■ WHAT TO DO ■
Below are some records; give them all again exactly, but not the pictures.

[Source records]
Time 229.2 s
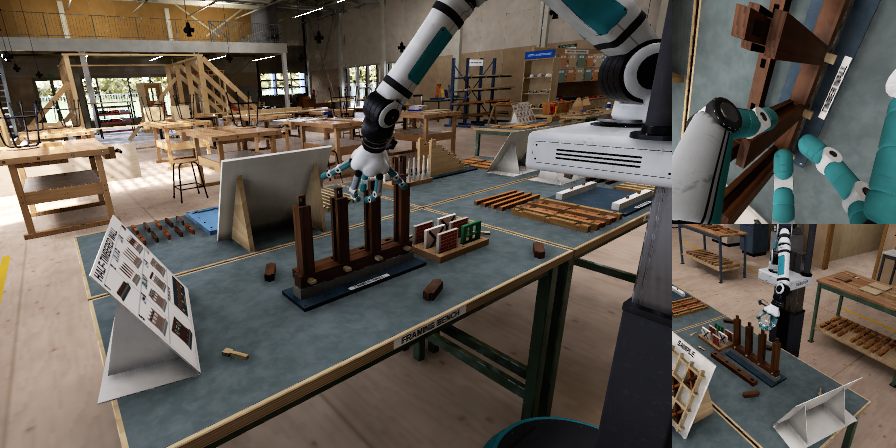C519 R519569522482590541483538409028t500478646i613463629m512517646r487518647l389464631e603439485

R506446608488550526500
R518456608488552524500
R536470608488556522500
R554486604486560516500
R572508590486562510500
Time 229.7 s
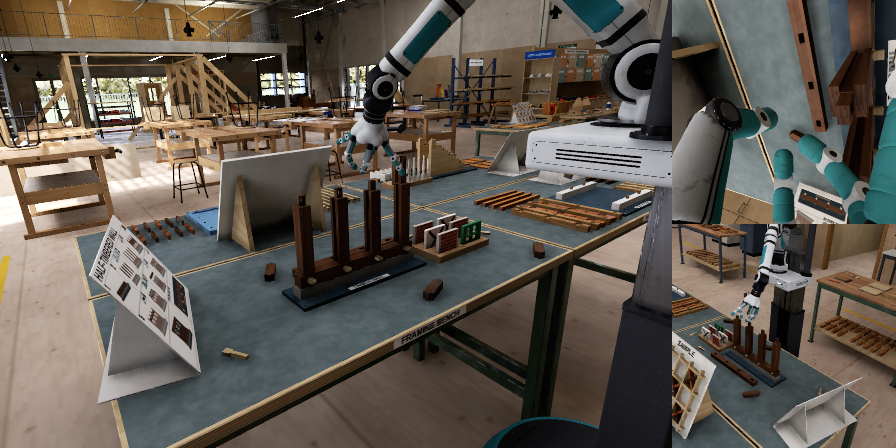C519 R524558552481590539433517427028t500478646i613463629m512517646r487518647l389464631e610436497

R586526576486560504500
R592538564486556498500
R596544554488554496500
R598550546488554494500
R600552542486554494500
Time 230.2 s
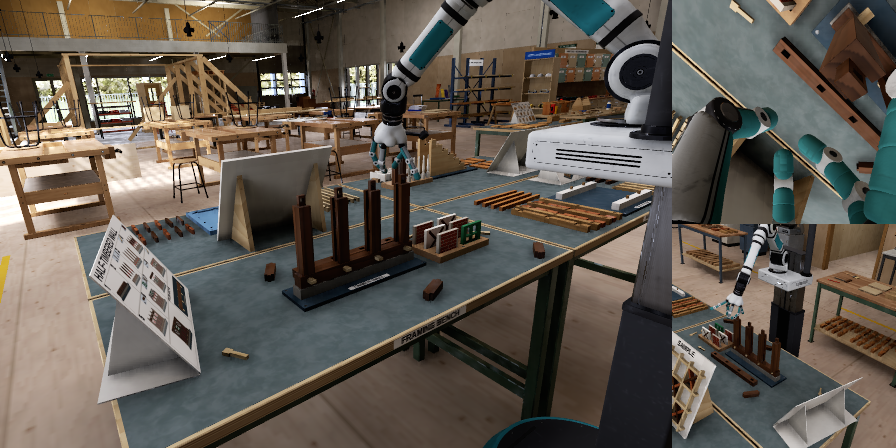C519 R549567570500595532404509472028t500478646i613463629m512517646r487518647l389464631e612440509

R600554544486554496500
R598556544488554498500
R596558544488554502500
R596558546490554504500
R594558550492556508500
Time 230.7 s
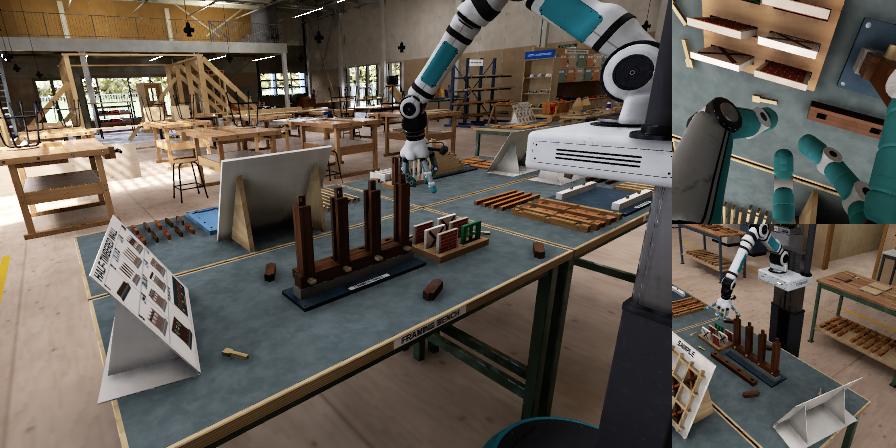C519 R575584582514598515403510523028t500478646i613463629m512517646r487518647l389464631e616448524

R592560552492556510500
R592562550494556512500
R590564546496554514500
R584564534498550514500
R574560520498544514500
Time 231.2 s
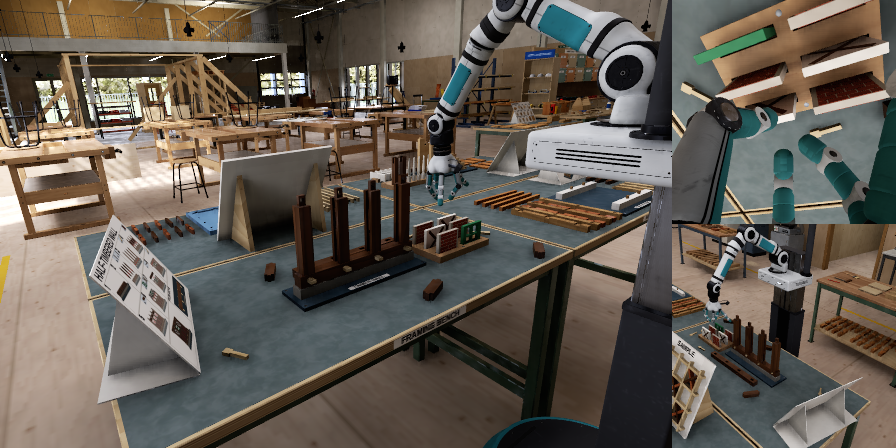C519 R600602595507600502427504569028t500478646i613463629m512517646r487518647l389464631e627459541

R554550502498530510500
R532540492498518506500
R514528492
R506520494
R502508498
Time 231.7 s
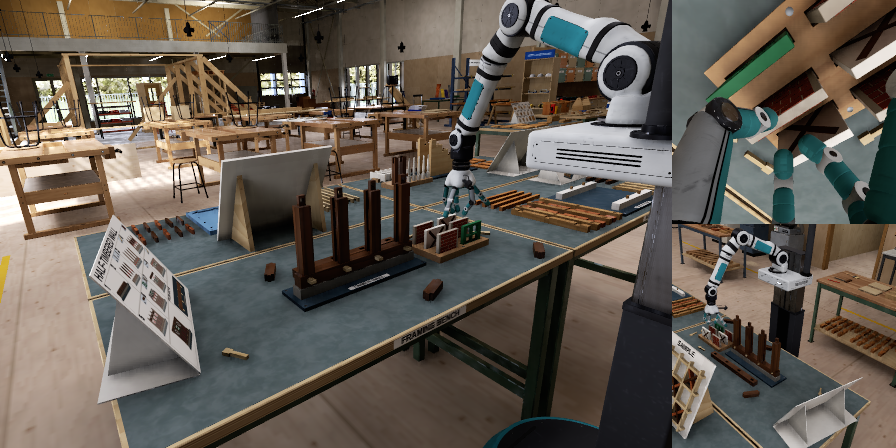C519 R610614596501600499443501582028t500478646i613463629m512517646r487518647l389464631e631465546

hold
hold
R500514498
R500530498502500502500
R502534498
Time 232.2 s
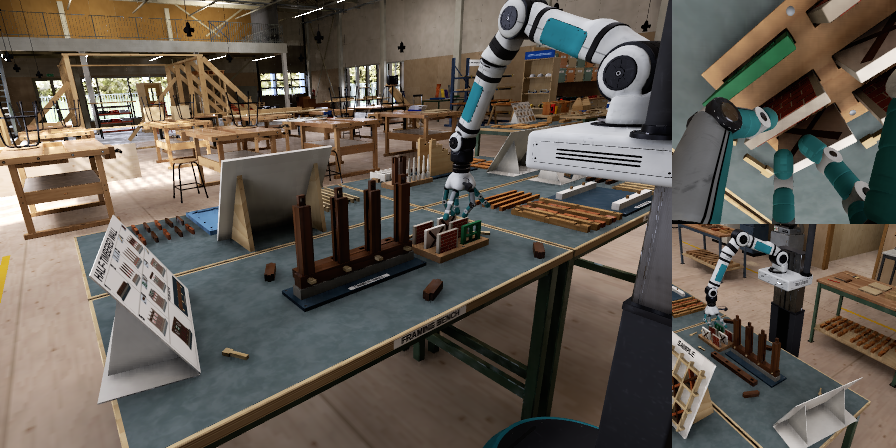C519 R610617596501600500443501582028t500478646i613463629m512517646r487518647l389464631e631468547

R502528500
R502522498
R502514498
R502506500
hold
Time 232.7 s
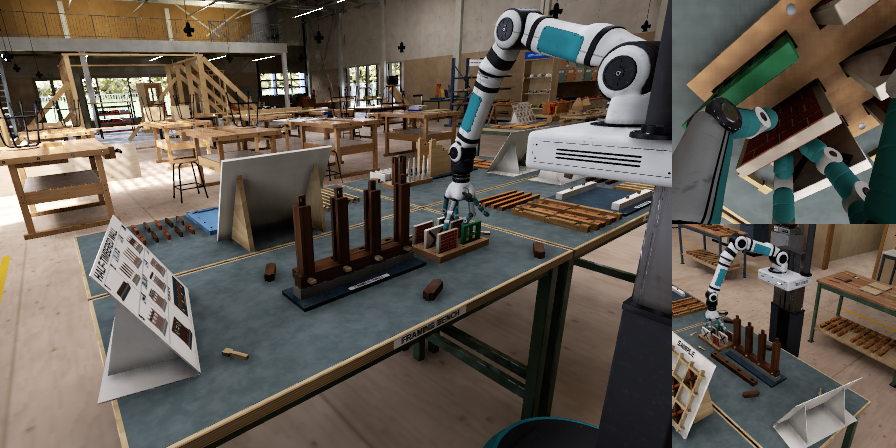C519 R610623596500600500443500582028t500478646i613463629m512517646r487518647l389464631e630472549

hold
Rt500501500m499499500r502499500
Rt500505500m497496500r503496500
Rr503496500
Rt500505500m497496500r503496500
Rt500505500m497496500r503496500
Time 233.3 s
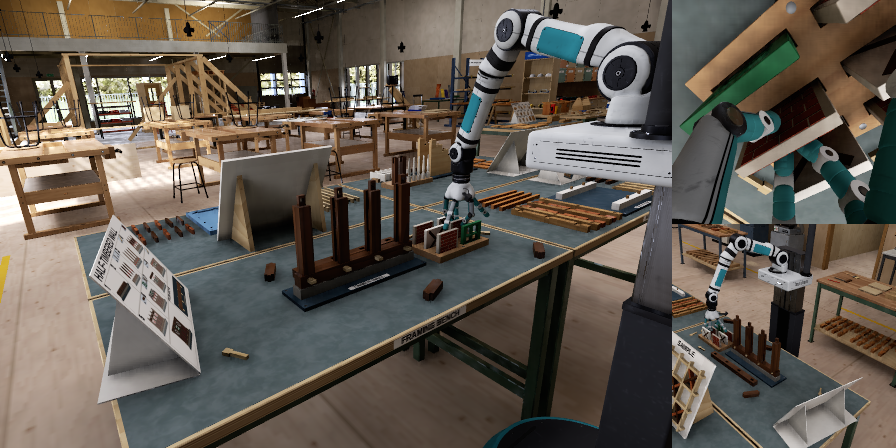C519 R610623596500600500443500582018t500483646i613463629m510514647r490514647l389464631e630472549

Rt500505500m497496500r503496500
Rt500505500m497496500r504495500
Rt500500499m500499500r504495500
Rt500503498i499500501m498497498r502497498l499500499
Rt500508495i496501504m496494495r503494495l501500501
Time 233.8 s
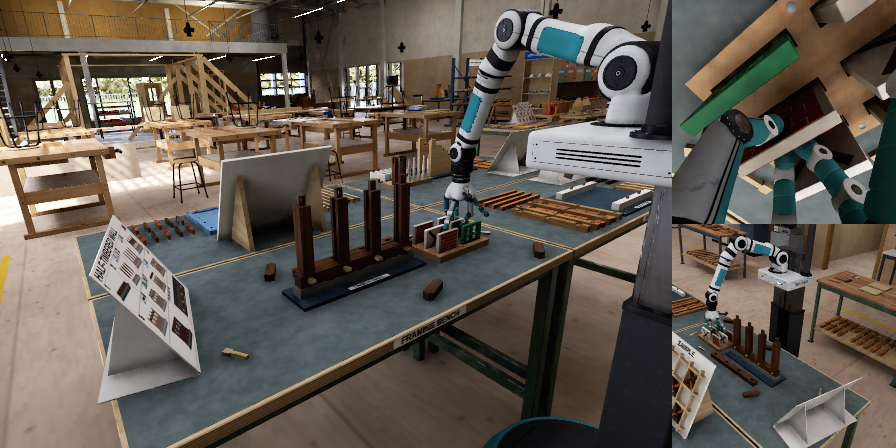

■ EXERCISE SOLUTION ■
Time 229.2 s
C519 R519569522482590541483538409028t500478646i613463629m512517646r487518647l389464631e603439485

R506446608488550526500
R518456608488552524500
R536470608488556522500
R554486604486560516500
R572508590486562510500
Time 229.7 s
C519 R524558552481590539433517427028t500478646i613463629m512517646r487518647l389464631e610436497

R586526576486560504500
R592538564486556498500
R596544554488554496500
R598550546488554494500
R600552542486554494500
Time 230.2 s
C519 R549567570500595532404509472028t500478646i613463629m512517646r487518647l389464631e612440509

R600554544486554496500
R598556544488554498500
R596558544488554502500
R596558546490554504500
R594558550492556508500
Time 230.7 s
C519 R575584582514598515403510523028t500478646i613463629m512517646r487518647l389464631e616448524

R592560552492556510500
R592562550494556512500
R590564546496554514500
R584564534498550514500
R574560520498544514500
Time 231.2 s
C519 R600602595507600502427504569028t500478646i613463629m512517646r487518647l389464631e627459541

R554550502498530510500
R532540492498518506500
R514528492
R506520494
R502508498
Time 231.7 s
C519 R610614596501600499443501582028t500478646i613463629m512517646r487518647l389464631e631465546

hold
hold
R500514498
R500530498502500502500
R502534498
Time 232.2 s
C519 R610617596501600500443501582028t500478646i613463629m512517646r487518647l389464631e631468547

R502528500
R502522498
R502514498
R502506500
hold
Time 232.7 s
C519 R610623596500600500443500582028t500478646i613463629m512517646r487518647l389464631e630472549

hold
Rt500501500m499499500r502499500
Rt500505500m497496500r503496500
Rr503496500
Rt500505500m497496500r503496500
Rt500505500m497496500r503496500
Time 233.3 s
C519 R610623596500600500443500582018t500483646i613463629m510514647r490514647l389464631e630472549

Rt500505500m497496500r503496500
Rt500505500m497496500r504495500
Rt500500499m500499500r504495500
Rt500503498i499500501m498497498r502497498l499500499
Rt500508495i496501504m496494495r503494495l501500501
Time 233.8 s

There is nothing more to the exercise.